On nous reproche de n’avoir pas suffisamment de licenciés issus du village. Mais comment en avoir avant les inscriptions de joueurs ? Et où les faire évoluer ? Les associations des villages sont-elles uniquement composées de gens du « terroir » ? Le Bureau élu lors de l’Assemblée Générale Constitutive doit-il être considéré comme la totalité des licenciés ?
Le monde du sport et le monde associatif sont le reflet du monde « réel » : aujourd’hui, il n’existe visiblement qu’une seule possibilité, intégrer ce qui existe déjà. Rentrer dans le système en place. Impossible d’en sortir, même lorsque celui-ci fonctionne mal ou ne répond pas aux attentes des citoyens. Impossible de créer. Impossible de faire respecter la vérité si l’on n’a pas la puissance de l’argent derrière soi.
Impossible d’être considéré quand on est jeune.
C’est du moins ce que l’on veut nous faire croire. Mais pour un futsal libre, indépendant et reconnu en France, la lutte continue. Nous ne baisserons pas les bras.
Nous voyons le futsal comme une activité sportive, un moyen de prendre du plaisir, mais également comme un vecteur de valorisation de certaines idées.
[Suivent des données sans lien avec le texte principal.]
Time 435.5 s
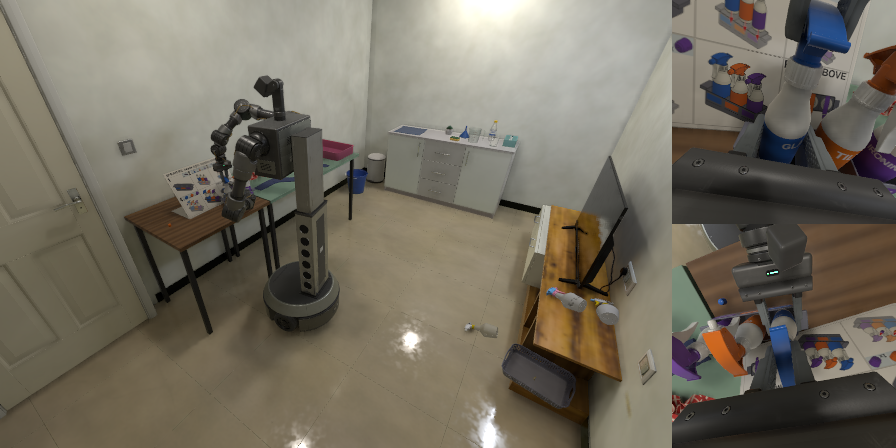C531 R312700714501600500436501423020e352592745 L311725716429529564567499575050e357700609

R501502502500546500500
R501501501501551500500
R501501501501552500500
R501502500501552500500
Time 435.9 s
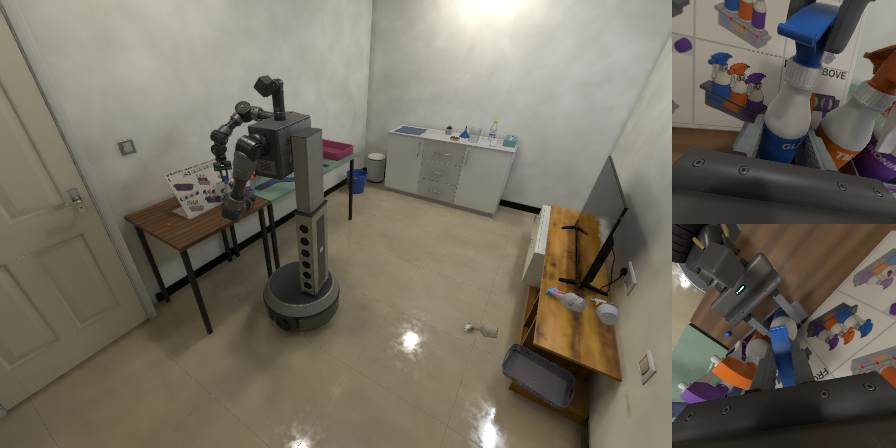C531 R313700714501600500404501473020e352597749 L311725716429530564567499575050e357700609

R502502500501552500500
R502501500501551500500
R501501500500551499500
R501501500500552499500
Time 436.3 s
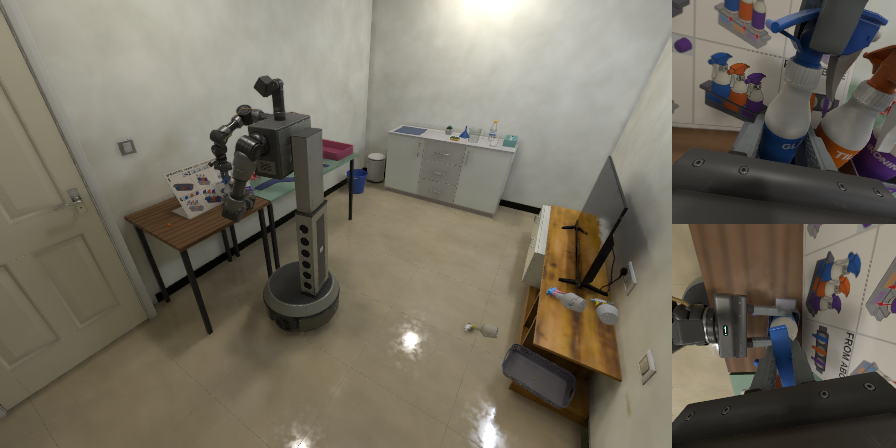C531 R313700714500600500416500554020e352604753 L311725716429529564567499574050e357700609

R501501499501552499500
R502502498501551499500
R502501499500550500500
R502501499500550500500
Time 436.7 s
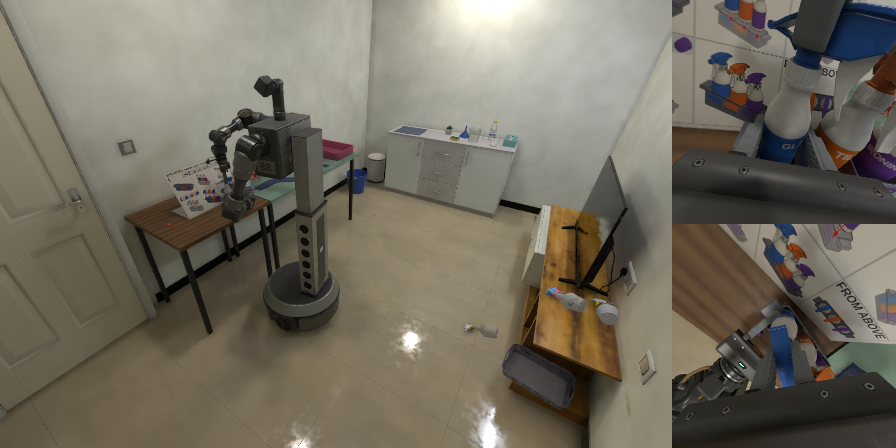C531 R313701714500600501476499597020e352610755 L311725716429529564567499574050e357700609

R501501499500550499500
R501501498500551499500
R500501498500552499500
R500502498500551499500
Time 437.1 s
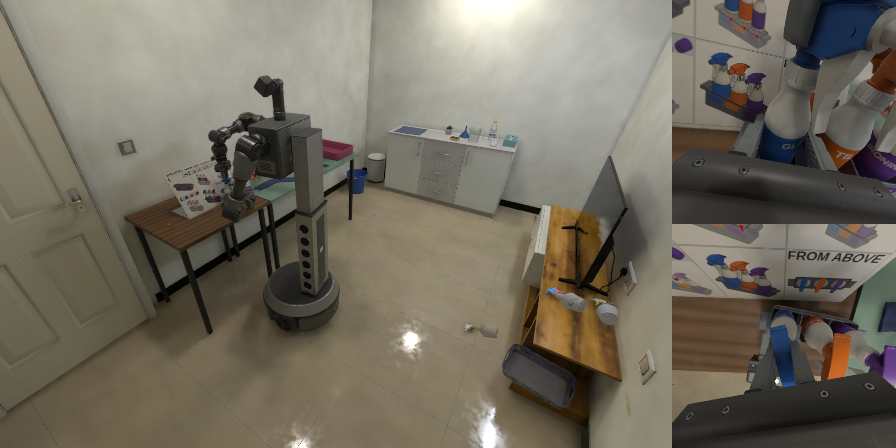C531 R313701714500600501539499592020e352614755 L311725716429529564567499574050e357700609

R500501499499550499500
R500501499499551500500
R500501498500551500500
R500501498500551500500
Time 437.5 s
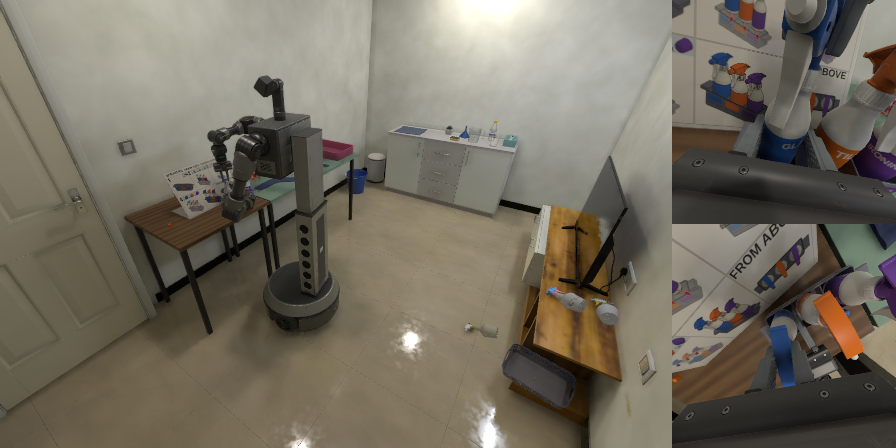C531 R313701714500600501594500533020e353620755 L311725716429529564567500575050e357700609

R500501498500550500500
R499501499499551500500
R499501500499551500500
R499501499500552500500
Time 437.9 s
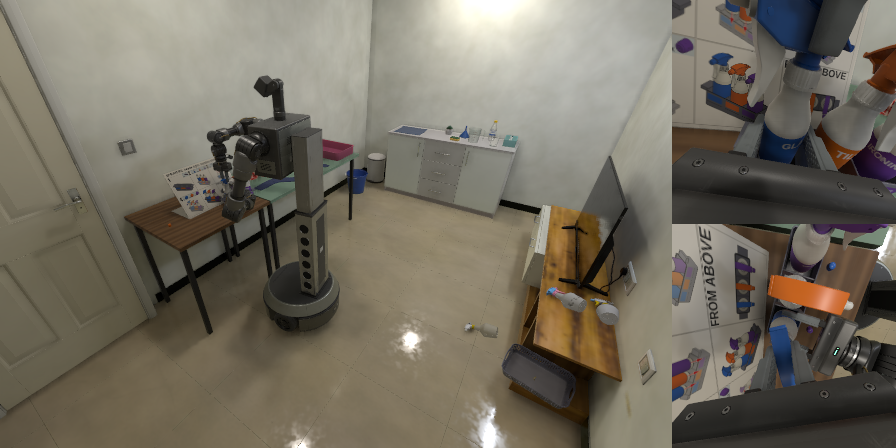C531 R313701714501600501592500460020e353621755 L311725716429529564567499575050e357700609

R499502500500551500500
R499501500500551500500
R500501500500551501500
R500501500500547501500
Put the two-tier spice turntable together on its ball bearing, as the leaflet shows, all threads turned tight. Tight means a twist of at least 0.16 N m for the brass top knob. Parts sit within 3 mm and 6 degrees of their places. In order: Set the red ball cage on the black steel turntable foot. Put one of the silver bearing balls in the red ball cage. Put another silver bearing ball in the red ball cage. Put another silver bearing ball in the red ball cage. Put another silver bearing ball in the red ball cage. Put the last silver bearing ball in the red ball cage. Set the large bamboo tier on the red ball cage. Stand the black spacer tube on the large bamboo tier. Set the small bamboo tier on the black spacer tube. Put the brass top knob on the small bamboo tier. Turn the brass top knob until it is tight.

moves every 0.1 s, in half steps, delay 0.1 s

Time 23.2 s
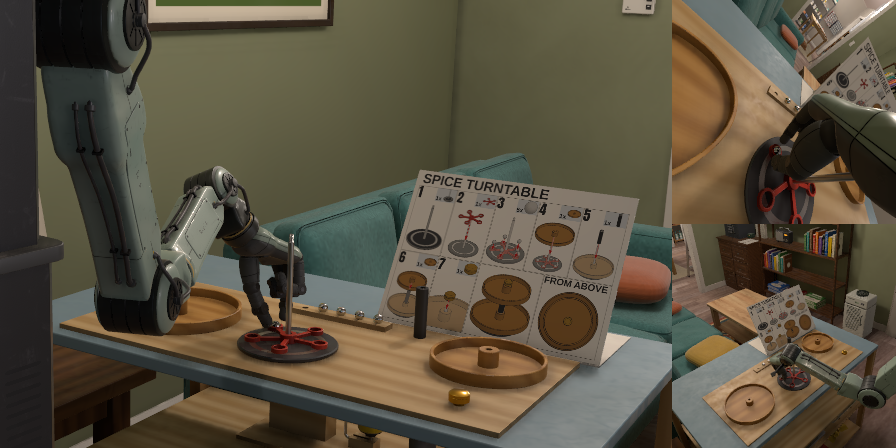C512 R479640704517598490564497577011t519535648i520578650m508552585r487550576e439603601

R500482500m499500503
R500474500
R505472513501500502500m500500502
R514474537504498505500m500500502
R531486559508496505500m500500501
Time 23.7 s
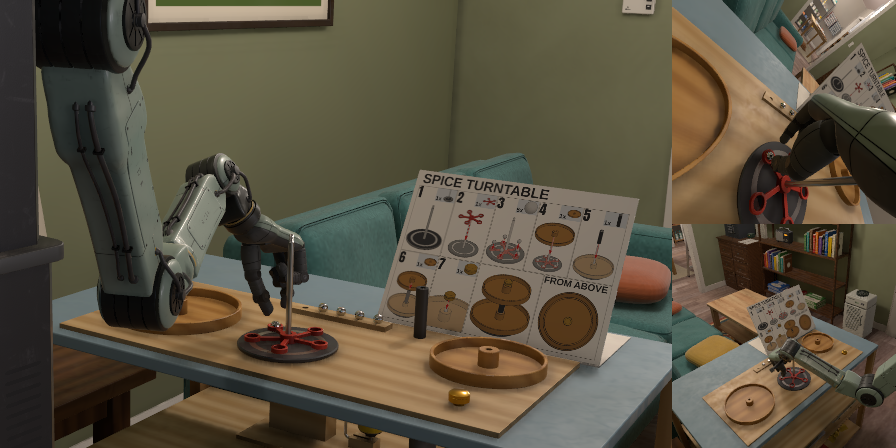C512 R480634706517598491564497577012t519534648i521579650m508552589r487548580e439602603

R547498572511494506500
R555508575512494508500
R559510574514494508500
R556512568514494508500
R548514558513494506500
Un moyen de rendre au sport ses valeurs d’origine : le fair-play, le respect, le dépassement de soi. Personne ne gagne en intimidant l’adversaire, personne ne gagne en étant violent. L’anti-jeu est radicalement sanctionné par les membres de l’UNCFs, et les règles du futsal originel sont drastiques sur le sujet. Le futsal n’est pas qu’un passe temps, c’est aussi une philosophie.
Le futsal est un vecteur de la Culture pour la Paix.